Three players on the 2015 Valley Fusion 10U softball team — from left, Samantha Sosnovich, Kylie Bulinski and Riley Kane — earned All-State honors in 2022. They posed with assistant coach Pete Calandro, who was an assistant coach on their 10U team, and head coach Loren Luddy. (Contributed photo)

The Hawks cruised to their second straight NVL title this spring, and after beating Wolcott in the Class M quarterfinals, Calandro did something he’d never done in his half-century coaching career.

“I told these kids the week before we won [the state championship] that we were going to win,” Calandro said. “I guaranteed it — I’d never done that in my career, and I’ve been coaching for 50 years. I was so confident with this group. They’d come so far and they were so good.”

He was right. On the same DeLuca Field at which Valley Fusion won its 10U national championship seven years prior, five of those girls led Woodland to its first softball state championship — and there was no coincidence in the relationship between those two titles.

“Playing with the core group over many years, we all became best friends,” Bulinski said. “We have spent so much time together, going from tournaments to tournaments, that we became very close. Those girls became my sisters. Being so close with them only helped us on the field because we knew what each other was doing. The team chemistry that we had built up over the years led us to win the NVL championship, the state championship and an undefeated season.”

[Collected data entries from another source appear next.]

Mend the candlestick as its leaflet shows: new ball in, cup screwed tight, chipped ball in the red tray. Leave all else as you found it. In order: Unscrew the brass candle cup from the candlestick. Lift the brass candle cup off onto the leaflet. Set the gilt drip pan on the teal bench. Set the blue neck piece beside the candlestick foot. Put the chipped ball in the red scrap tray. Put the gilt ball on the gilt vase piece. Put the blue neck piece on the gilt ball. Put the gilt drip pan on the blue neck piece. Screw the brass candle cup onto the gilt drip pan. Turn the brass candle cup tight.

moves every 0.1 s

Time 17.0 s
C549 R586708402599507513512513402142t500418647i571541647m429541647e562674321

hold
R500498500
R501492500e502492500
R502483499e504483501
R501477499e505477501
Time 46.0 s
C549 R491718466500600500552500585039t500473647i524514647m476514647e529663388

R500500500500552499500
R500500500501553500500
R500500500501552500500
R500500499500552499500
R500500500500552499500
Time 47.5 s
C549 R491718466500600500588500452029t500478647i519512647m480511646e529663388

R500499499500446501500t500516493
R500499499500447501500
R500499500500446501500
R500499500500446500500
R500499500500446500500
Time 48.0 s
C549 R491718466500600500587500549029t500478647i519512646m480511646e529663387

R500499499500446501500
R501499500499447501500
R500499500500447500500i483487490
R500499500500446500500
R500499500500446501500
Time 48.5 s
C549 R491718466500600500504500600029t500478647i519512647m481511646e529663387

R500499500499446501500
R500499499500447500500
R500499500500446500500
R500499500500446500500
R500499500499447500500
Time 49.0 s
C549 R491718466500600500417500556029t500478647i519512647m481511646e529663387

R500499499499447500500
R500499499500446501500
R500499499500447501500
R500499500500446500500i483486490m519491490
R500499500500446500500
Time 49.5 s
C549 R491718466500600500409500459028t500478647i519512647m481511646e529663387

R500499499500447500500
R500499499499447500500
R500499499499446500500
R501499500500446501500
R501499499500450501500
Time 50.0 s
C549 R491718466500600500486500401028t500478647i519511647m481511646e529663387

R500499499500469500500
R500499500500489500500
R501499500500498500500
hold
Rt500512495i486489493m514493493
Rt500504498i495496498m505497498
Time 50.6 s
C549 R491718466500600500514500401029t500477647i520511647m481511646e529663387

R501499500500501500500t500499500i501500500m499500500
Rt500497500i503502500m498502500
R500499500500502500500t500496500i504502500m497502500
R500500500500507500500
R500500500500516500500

This is one piece of a five-part series looking back at the Woodland softball team’s 2022 Class M state championship. Stories include the team members’ opinions on the squad’s legacy; the team’s connection to the 2015 Valley Fusion 10U national championship team; head coach Loren Luddy’s two-decade career at Woodland; the grandfather-granddaughter bond between assistant coach Pete Calandro and pitcher Riley Kane; and Kyle Brennan’s column on Kylie Bulinski establishing herself as the best female athlete in school history.